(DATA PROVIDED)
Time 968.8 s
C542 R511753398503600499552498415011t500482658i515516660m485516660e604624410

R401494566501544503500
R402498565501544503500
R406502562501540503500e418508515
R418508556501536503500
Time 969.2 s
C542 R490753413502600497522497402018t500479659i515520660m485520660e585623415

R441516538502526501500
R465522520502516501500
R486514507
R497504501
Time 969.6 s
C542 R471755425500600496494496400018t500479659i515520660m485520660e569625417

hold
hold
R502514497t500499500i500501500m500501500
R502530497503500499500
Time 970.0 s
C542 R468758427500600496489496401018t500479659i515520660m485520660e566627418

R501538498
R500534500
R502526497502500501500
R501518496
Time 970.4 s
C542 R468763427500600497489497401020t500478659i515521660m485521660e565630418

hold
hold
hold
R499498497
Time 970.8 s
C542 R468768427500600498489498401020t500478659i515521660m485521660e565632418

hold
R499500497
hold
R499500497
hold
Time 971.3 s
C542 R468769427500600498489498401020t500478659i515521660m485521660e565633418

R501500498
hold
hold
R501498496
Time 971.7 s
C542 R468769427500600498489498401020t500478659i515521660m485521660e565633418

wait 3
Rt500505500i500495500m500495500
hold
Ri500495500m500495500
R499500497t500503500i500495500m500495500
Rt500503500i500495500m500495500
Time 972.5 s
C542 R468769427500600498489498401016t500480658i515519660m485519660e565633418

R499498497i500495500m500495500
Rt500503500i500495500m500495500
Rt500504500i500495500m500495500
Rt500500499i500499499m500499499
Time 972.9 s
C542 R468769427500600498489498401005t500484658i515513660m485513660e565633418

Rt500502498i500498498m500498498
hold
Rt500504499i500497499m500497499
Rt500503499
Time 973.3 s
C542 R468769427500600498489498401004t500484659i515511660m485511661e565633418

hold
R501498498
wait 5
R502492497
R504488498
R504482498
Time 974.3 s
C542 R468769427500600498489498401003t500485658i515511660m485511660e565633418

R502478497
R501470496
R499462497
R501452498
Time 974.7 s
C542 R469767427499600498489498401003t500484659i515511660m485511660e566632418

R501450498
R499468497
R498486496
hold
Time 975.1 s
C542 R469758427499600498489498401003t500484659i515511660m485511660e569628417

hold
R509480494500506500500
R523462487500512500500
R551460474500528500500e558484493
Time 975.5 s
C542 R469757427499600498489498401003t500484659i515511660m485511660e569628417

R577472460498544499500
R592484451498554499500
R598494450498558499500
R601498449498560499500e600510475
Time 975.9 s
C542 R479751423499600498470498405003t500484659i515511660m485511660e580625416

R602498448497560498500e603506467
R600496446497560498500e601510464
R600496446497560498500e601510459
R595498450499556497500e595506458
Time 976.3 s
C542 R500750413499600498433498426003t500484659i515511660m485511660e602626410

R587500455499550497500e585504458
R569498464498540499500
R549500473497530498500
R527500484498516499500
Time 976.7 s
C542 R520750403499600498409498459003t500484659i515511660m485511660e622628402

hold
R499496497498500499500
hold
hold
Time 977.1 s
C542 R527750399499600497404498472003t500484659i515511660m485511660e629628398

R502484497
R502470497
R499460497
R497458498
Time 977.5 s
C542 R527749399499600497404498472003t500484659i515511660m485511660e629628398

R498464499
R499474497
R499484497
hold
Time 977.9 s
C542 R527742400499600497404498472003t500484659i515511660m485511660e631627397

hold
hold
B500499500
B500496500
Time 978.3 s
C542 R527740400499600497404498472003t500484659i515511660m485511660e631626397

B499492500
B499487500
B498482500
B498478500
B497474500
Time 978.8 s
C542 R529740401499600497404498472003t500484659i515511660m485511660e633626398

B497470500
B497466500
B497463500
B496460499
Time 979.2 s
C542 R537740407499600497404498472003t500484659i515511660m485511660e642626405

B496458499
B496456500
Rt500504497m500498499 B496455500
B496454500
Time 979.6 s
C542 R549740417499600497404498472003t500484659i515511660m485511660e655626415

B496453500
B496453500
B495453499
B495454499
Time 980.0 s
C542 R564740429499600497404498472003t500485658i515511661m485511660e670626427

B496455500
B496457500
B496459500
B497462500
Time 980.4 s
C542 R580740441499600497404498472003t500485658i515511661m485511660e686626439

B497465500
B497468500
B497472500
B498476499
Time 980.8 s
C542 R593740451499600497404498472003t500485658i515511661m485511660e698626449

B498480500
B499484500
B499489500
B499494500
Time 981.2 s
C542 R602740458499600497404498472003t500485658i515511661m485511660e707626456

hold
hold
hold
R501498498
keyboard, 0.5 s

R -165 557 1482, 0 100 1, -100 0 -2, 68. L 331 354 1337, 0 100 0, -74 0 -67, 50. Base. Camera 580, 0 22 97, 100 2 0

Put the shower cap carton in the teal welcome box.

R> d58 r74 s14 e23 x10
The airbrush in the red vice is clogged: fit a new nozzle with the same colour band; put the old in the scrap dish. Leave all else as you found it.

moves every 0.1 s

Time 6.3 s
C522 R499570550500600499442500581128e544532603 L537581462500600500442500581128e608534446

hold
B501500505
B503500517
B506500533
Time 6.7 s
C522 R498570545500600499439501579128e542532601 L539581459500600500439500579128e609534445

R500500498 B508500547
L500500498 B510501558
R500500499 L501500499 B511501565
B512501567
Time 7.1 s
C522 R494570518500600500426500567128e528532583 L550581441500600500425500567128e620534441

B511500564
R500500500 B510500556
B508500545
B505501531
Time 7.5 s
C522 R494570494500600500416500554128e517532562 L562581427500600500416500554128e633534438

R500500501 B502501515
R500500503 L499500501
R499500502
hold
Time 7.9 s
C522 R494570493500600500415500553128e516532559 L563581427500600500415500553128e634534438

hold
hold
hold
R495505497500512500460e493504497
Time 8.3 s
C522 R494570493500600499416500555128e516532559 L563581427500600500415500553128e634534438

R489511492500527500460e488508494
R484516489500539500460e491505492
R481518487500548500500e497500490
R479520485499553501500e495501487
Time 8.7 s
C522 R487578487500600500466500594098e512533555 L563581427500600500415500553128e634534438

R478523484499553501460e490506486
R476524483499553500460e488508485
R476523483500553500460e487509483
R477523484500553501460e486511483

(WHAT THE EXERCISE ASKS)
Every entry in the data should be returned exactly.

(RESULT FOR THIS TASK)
Time 968.8 s
C542 R511753398503600499552498415011t500482658i515516660m485516660e604624410

R401494566501544503500
R402498565501544503500
R406502562501540503500e418508515
R418508556501536503500
Time 969.2 s
C542 R490753413502600497522497402018t500479659i515520660m485520660e585623415

R441516538502526501500
R465522520502516501500
R486514507
R497504501
Time 969.6 s
C542 R471755425500600496494496400018t500479659i515520660m485520660e569625417

hold
hold
R502514497t500499500i500501500m500501500
R502530497503500499500
Time 970.0 s
C542 R468758427500600496489496401018t500479659i515520660m485520660e566627418

R501538498
R500534500
R502526497502500501500
R501518496
Time 970.4 s
C542 R468763427500600497489497401020t500478659i515521660m485521660e565630418

hold
hold
hold
R499498497
Time 970.8 s
C542 R468768427500600498489498401020t500478659i515521660m485521660e565632418

hold
R499500497
hold
R499500497
hold
Time 971.3 s
C542 R468769427500600498489498401020t500478659i515521660m485521660e565633418

R501500498
hold
hold
R501498496
Time 971.7 s
C542 R468769427500600498489498401020t500478659i515521660m485521660e565633418

wait 3
Rt500505500i500495500m500495500
hold
Ri500495500m500495500
R499500497t500503500i500495500m500495500
Rt500503500i500495500m500495500
Time 972.5 s
C542 R468769427500600498489498401016t500480658i515519660m485519660e565633418

R499498497i500495500m500495500
Rt500503500i500495500m500495500
Rt500504500i500495500m500495500
Rt500500499i500499499m500499499
Time 972.9 s
C542 R468769427500600498489498401005t500484658i515513660m485513660e565633418

Rt500502498i500498498m500498498
hold
Rt500504499i500497499m500497499
Rt500503499
Time 973.3 s
C542 R468769427500600498489498401004t500484659i515511660m485511661e565633418

hold
R501498498
wait 5
R502492497
R504488498
R504482498
Time 974.3 s
C542 R468769427500600498489498401003t500485658i515511660m485511660e565633418

R502478497
R501470496
R499462497
R501452498
Time 974.7 s
C542 R469767427499600498489498401003t500484659i515511660m485511660e566632418

R501450498
R499468497
R498486496
hold
Time 975.1 s
C542 R469758427499600498489498401003t500484659i515511660m485511660e569628417

hold
R509480494500506500500
R523462487500512500500
R551460474500528500500e558484493
Time 975.5 s
C542 R469757427499600498489498401003t500484659i515511660m485511660e569628417

R577472460498544499500
R592484451498554499500
R598494450498558499500
R601498449498560499500e600510475
Time 975.9 s
C542 R479751423499600498470498405003t500484659i515511660m485511660e580625416

R602498448497560498500e603506467
R600496446497560498500e601510464
R600496446497560498500e601510459
R595498450499556497500e595506458
Time 976.3 s
C542 R500750413499600498433498426003t500484659i515511660m485511660e602626410

R587500455499550497500e585504458
R569498464498540499500
R549500473497530498500
R527500484498516499500
Time 976.7 s
C542 R520750403499600498409498459003t500484659i515511660m485511660e622628402

hold
R499496497498500499500
hold
hold
Time 977.1 s
C542 R527750399499600497404498472003t500484659i515511660m485511660e629628398

R502484497
R502470497
R499460497
R497458498
Time 977.5 s
C542 R527749399499600497404498472003t500484659i515511660m485511660e629628398

R498464499
R499474497
R499484497
hold
Time 977.9 s
C542 R527742400499600497404498472003t500484659i515511660m485511660e631627397

hold
hold
B500499500
B500496500
Time 978.3 s
C542 R527740400499600497404498472003t500484659i515511660m485511660e631626397

B499492500
B499487500
B498482500
B498478500
B497474500
Time 978.8 s
C542 R529740401499600497404498472003t500484659i515511660m485511660e633626398

B497470500
B497466500
B497463500
B496460499
Time 979.2 s
C542 R537740407499600497404498472003t500484659i515511660m485511660e642626405

B496458499
B496456500
Rt500504497m500498499 B496455500
B496454500
Time 979.6 s
C542 R549740417499600497404498472003t500484659i515511660m485511660e655626415

B496453500
B496453500
B495453499
B495454499
Time 980.0 s
C542 R564740429499600497404498472003t500485658i515511661m485511660e670626427

B496455500
B496457500
B496459500
B497462500
Time 980.4 s
C542 R580740441499600497404498472003t500485658i515511661m485511660e686626439

B497465500
B497468500
B497472500
B498476499
Time 980.8 s
C542 R593740451499600497404498472003t500485658i515511661m485511660e698626449

B498480500
B499484500
B499489500
B499494500
Time 981.2 s
C542 R602740458499600497404498472003t500485658i515511661m485511660e707626456

hold
hold
hold
R501498498
keyboard, 0.5 s

R -165 557 1482, 0 100 1, -100 0 -2, 68. L 331 354 1337, 0 100 0, -74 0 -67, 50. Base. Camera 580, 0 22 97, 100 2 0

Put the shower cap carton in the teal welcome box.

R> d58 r74 s14 e23 x10
The airbrush in the red vice is clogged: fit a new nozzle with the same colour band; put the old in the scrap dish. Leave all else as you found it.

moves every 0.1 s

Time 6.3 s
C522 R499570550500600499442500581128e544532603 L537581462500600500442500581128e608534446

hold
B501500505
B503500517
B506500533
Time 6.7 s
C522 R498570545500600499439501579128e542532601 L539581459500600500439500579128e609534445

R500500498 B508500547
L500500498 B510501558
R500500499 L501500499 B511501565
B512501567
Time 7.1 s
C522 R494570518500600500426500567128e528532583 L550581441500600500425500567128e620534441

B511500564
R500500500 B510500556
B508500545
B505501531
Time 7.5 s
C522 R494570494500600500416500554128e517532562 L562581427500600500416500554128e633534438

R500500501 B502501515
R500500503 L499500501
R499500502
hold
Time 7.9 s
C522 R494570493500600500415500553128e516532559 L563581427500600500415500553128e634534438

hold
hold
hold
R495505497500512500460e493504497
Time 8.3 s
C522 R494570493500600499416500555128e516532559 L563581427500600500415500553128e634534438

R489511492500527500460e488508494
R484516489500539500460e491505492
R481518487500548500500e497500490
R479520485499553501500e495501487
Time 8.7 s
C522 R487578487500600500466500594098e512533555 L563581427500600500415500553128e634534438

R478523484499553501460e490506486
R476524483499553500460e488508485
R476523483500553500460e487509483
R477523484500553501460e486511483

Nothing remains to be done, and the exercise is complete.